Capel: Die Hierarchie in der Mannschaft stimmt total. Man hat das Gefühl, dass die Spieler allesamt Bock haben und in die gleiche Richtung marschieren. Hierbei nimmt das Trainerteam unmittelbar Einfluss auf die ganze Mannschaft. Und das betrachte ich als große Stärke. Alle stehen bedingungslos hinter dem Plan und nur dann kann man auch erwarten, dass die Spieler mitziehen. In meinen Augen ist es für jeden Trainer ein Erfolgsrezept, authentisch zu sein. Unser jetziger Cheftrainer ist sehr authentisch. Er ist ehrlich und direkt, und mit dieser Art kommen wir sehr gut klar.   

In euren bald acht Jahren habt ihr nicht nur neun Cheftrainer gesehen, sondern auch exakt 114 Spieler erlebt. Welcher Akteur hat euch dabei am meisten beeindruckt?

Müssig: „Bascho“ (Sebastian Schonlau, Anm. d. Red.). Er ist ein absoluter Vorzeigeprofi, der immer ohne Widerworte den Ansagen folgt und sie umsetzt. Zudem ist er ein cooler Charakter: bodenständig, nett und zuvorkommend. Er ist ein guter Kapitän, weil er das, was das Trainerteam vorgibt, nicht negativ in die Mannschaft trägt, sondern voll dahintersteht. Damit ist er ein wichtiger und guter Link zwischen Trainerteam und Mannschaft. Zudem möchte ich noch Simon Terodde erwähnen, der aus einem ähnlichen Holz geschnitzt ist.

Capel: Relativ eindeutig „Bascho“. Für mich persönlich ist zudem noch Jairo Samperio zu nennen. Er hat damals nach seiner schweren Knieverletzung eine Diagnose erhalten, die so schwer war, dass man zu Beginn nicht sicher sagen konnte, ob er je wieder zur vollen Leistungsstärke zurückfinden wird. Mit welcher Einstellung er sein Comeback angegangen ist – immer bescheiden, immer Vollprofi, immer Maschine –, war beeindruckend.
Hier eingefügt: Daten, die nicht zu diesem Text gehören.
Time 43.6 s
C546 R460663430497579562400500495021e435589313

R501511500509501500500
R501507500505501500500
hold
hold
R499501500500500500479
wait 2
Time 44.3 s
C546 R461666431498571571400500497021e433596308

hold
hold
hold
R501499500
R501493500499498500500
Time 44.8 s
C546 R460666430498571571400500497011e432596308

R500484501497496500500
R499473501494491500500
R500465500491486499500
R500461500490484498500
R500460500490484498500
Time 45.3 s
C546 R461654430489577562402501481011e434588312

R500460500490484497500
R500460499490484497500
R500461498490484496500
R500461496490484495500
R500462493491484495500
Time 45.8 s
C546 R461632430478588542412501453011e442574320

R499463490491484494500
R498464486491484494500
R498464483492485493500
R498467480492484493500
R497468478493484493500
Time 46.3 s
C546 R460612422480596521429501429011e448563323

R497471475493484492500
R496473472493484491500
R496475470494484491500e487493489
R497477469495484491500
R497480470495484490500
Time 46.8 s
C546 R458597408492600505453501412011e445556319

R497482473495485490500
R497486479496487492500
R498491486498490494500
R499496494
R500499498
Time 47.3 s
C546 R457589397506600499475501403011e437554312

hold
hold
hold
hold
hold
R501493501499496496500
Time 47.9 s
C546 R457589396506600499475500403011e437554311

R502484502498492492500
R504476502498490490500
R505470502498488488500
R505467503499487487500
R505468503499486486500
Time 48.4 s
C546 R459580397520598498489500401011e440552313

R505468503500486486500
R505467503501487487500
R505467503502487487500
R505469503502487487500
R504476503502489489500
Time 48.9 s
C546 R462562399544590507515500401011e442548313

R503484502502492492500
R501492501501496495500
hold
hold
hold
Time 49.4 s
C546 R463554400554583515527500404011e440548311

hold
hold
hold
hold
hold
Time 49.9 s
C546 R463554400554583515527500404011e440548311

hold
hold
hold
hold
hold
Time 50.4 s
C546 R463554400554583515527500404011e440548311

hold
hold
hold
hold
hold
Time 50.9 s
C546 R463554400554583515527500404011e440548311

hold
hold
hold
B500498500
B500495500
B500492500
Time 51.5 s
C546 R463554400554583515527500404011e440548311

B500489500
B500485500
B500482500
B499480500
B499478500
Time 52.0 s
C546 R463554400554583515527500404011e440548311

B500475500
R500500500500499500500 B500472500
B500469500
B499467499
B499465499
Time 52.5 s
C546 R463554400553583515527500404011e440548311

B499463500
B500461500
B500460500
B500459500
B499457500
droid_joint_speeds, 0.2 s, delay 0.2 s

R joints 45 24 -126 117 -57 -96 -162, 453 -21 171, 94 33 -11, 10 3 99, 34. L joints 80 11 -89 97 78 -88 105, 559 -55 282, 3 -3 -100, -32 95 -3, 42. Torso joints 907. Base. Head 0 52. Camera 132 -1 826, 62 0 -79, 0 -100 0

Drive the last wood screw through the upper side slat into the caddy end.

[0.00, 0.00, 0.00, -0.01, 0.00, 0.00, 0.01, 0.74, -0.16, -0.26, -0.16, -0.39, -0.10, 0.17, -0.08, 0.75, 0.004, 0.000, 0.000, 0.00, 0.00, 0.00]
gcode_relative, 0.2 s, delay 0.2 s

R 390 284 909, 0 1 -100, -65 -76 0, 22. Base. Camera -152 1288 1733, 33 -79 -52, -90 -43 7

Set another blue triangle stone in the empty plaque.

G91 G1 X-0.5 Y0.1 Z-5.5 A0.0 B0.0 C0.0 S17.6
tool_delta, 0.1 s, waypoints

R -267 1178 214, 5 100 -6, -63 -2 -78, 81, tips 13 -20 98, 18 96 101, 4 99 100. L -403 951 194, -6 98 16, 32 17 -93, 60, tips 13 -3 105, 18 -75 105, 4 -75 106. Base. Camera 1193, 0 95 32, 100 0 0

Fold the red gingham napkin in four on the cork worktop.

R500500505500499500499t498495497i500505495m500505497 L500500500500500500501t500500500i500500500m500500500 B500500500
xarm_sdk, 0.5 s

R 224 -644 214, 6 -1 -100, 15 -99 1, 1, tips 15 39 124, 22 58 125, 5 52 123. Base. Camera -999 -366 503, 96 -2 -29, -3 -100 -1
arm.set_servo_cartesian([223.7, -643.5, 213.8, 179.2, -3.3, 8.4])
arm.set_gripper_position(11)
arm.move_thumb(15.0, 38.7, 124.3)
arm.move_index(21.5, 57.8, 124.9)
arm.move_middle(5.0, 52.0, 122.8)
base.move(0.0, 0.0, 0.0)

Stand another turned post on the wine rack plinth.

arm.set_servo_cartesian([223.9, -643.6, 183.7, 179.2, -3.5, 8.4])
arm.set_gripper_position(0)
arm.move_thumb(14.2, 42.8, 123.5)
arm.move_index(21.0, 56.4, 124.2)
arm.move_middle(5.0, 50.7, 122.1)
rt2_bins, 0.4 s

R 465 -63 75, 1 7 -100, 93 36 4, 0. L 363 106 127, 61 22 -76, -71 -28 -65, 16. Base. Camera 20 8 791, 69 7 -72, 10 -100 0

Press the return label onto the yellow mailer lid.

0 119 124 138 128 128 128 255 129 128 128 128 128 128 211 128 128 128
Der engste Ansprechpartner im Hinblick auf den Athletik- und Reha-Bereich ist bei euch jeweils immer gleichgeblieben. Hand aufs Herz: Wie habt ihr es all die Jahre miteinander ausgehalten?

Capel: In einem Bereich, in dem so viel Druck herrscht und in dem man so viel Zeit miteinander verbringt, ist es nicht möglich, sich irgendwie zu verstellen, damit man gut miteinander arbeitet. Es gibt folglich sehr viele Parallelen im Fachlichen und Persönlichen, die uns gut miteinander zusammenarbeiten lassen. Das Entscheidende ist: Wir haben uns in den letzten Jahren schon auch mal gestritten, aber fachlich und menschlich spazieren wir geradeaus – das ist immer so gewesen.

Müssig: Ich werde heute noch von meiner Frau damit aufgezogen, dass ich nach meiner ersten Leistungsdiagnostik beim HSV – damals waren wir ja noch ganz neu in Hamburg und kannten niemanden – in einem emotionalen Moment abends zur ihr gesagt habe, dass der Sebastian ein guter Freund werden könnte. Mittlerweile verstehen sich nicht nur unsere Frauen untereinander, sondern auch die Kinder. Wie eingangs erwähnt: Uns verbindet einfach eine unfassbare Zeit.